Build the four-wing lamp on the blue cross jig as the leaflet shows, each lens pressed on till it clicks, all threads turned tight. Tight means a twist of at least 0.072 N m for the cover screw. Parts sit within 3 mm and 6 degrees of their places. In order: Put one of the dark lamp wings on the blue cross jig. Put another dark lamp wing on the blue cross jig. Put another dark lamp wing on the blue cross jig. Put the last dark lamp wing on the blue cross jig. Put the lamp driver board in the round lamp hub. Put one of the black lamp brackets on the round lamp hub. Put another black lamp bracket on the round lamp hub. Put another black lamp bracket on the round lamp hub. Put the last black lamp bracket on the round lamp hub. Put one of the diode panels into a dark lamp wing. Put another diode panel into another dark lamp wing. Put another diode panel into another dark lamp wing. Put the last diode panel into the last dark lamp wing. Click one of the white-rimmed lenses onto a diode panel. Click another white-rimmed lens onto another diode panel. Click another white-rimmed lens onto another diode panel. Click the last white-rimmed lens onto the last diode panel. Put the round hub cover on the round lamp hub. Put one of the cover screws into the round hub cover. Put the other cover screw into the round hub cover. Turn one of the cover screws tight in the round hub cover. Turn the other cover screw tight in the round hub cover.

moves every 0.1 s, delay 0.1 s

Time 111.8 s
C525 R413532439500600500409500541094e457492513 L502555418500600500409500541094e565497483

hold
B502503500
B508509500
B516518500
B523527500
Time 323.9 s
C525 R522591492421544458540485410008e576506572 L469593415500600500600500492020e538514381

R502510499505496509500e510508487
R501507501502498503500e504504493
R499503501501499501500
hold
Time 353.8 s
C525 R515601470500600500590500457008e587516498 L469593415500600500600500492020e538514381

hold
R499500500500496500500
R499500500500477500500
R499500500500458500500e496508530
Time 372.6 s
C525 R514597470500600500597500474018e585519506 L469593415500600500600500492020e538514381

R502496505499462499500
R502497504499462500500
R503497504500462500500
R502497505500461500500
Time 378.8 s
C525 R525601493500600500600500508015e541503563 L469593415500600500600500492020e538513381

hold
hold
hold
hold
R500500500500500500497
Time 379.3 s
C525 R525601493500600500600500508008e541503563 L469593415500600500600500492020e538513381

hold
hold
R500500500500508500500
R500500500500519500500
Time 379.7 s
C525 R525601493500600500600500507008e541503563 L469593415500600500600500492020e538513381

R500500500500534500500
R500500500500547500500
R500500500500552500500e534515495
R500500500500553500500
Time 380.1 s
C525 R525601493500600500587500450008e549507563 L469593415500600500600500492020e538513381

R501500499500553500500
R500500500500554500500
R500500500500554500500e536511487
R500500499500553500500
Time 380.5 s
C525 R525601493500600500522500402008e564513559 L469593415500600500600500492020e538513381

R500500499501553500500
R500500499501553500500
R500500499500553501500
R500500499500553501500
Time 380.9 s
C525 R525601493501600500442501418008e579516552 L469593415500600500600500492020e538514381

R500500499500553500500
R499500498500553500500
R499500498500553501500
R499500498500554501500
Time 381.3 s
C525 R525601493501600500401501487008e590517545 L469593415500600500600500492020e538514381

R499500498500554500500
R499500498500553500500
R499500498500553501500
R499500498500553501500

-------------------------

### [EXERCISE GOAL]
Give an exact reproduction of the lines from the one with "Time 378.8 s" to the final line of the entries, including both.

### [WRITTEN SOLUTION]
Time 378.8 s
C525 R525601493500600500600500508015e541503563 L469593415500600500600500492020e538513381

hold
hold
hold
hold
R500500500500500500497
Time 379.3 s
C525 R525601493500600500600500508008e541503563 L469593415500600500600500492020e538513381

hold
hold
R500500500500508500500
R500500500500519500500
Time 379.7 s
C525 R525601493500600500600500507008e541503563 L469593415500600500600500492020e538513381

R500500500500534500500
R500500500500547500500
R500500500500552500500e534515495
R500500500500553500500
Time 380.1 s
C525 R525601493500600500587500450008e549507563 L469593415500600500600500492020e538513381

R501500499500553500500
R500500500500554500500
R500500500500554500500e536511487
R500500499500553500500
Time 380.5 s
C525 R525601493500600500522500402008e564513559 L469593415500600500600500492020e538513381

R500500499501553500500
R500500499501553500500
R500500499500553501500
R500500499500553501500
Time 380.9 s
C525 R525601493501600500442501418008e579516552 L469593415500600500600500492020e538514381

R500500499500553500500
R499500498500553500500
R499500498500553501500
R499500498500554501500
Time 381.3 s
C525 R525601493501600500401501487008e590517545 L469593415500600500600500492020e538514381

R499500498500554500500
R499500498500553500500
R499500498500553501500
R499500498500553501500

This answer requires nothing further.